You cannot do like that in the middle of pipeline, but instead you can use `
andThen
<http://package.elm-lang.org/packages/elm-tools/parser/2.0.1/Parser#andThen>` to
make a new parser based on the previous value you parsed.

For example, you can pass `states` value to parse `acceptStates` like this.
(Simplified a lot, not tested)

dfaParser : Parser.Parser DFA
dfaParser =
statesParser
|> andThen (\states ->
succeed (DFA states)
|= alphabetParser
|= acceptStateParser states
|= ...
)

You can also make a recursive parser and pass the intermediate state to the
later parser.

deltaListParser : Context -> Parser.Parser (List Delta)
deltaListParser context =
oneOf
[ deltaParser
|> andThen (\delta ->
if checkDuplication delta context then
deltaListParser (updateContext delta context)
|> map (\rest -> delta :: rest)
else
fail "found duplicated values"
, succeed []
]

deltaParser : Parser.Parser Delta

That said, I don't think validation is necessary during the parsing
process.
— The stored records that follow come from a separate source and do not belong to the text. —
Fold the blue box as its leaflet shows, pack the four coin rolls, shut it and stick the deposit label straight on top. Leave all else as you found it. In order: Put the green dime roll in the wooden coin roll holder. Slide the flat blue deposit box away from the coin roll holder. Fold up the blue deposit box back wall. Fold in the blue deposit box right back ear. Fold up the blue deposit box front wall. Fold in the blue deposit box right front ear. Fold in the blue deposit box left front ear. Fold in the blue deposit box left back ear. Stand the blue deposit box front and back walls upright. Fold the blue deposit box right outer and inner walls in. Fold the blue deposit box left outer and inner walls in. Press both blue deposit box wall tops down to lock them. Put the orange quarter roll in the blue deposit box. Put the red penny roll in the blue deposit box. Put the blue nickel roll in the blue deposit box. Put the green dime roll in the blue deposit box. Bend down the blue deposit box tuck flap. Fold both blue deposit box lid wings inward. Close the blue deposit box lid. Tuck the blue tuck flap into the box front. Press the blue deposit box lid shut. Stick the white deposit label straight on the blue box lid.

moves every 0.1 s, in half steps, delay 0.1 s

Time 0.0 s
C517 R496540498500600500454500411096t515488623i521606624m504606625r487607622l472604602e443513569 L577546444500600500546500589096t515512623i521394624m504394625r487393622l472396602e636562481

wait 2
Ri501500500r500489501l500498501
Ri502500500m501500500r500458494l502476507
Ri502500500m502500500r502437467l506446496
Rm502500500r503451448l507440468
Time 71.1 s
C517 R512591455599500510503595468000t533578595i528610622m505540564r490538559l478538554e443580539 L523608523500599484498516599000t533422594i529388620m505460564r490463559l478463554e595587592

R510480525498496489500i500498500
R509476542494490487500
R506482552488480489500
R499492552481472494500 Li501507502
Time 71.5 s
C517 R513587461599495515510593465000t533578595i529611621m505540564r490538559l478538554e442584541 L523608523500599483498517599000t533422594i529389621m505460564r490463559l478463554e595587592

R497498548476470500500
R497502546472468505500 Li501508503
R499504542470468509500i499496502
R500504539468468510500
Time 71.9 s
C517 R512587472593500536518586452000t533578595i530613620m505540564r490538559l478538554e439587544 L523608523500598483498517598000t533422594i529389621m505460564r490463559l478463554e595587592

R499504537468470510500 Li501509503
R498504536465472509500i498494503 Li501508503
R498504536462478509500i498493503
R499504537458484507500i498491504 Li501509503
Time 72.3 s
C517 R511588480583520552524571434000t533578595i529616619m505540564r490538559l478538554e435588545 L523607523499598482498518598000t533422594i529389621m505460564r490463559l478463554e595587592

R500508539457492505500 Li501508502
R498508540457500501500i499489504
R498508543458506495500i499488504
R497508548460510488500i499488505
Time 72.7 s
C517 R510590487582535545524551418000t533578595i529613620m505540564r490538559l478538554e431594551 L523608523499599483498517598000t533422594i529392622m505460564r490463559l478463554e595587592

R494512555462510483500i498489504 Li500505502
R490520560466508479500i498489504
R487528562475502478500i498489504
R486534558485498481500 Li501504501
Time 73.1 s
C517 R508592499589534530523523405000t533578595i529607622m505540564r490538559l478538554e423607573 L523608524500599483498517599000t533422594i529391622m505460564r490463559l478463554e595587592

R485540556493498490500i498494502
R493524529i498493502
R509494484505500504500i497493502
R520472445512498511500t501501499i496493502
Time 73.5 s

You can check it after everything is parsed. That is much simpler.

The elm-tools/parser documentation recommends using parsing pipelines such
as
type alias Point = { x : Float, y : Float}
point : Parser Pointpoint =
succeed Point
|. symbol "("
|. spaces
|= float
|. spaces
|. symbol ","
|. spaces
|= float
|. spaces
|. symbol ")"
spaces : Parser ()spaces =
ignore zeroOrMore (\c -> c == ' ')
I am parsing text in this way, but it is much longer than just two floats.
The high-level parser parses text with five major parts in order
(describing portions of a finite automaton) and it looks like this (and
type alias State = String
type alias DFATransition = State -> Char -> Result String State
type alias DFA =
{ states : List State
, inputAlphabet : List Char
, startState : State
, acceptStates : List State
, delta : DFATransition
}
dfaParser : Parser.Parser DFA
dfaParser =
Parser.succeed DFA
|. spaces
|. Parser.keyword "states:"
|. spaces
|= statesParser
|. spaces
|. Parser.keyword "input_alphabet:"
|. spaces
|= alphabetParser
|. spaces
|. Parser.keyword "start_state:"
|. spaces
|= startStateParser
|. spaces
|. Parser.keyword "accept_states:"
|. spaces
|= statesParser
|. spaces
|. Parser.keyword "delta:"
|. spaces
|= deltaParser
|. spaces
to parse text such as, for instance,
"""
states: {q,q0,q00,q000}
input_alphabet: {0,1}
start_state: q
accept_states: {q,q0,q00}
q,1 -> q
q0,1 -> q
q00,1 -> q
q000,1 -> q
q,0 -> q0
q0,0 -> q00
q00,0 -> q000
q000,0 -> q000
"""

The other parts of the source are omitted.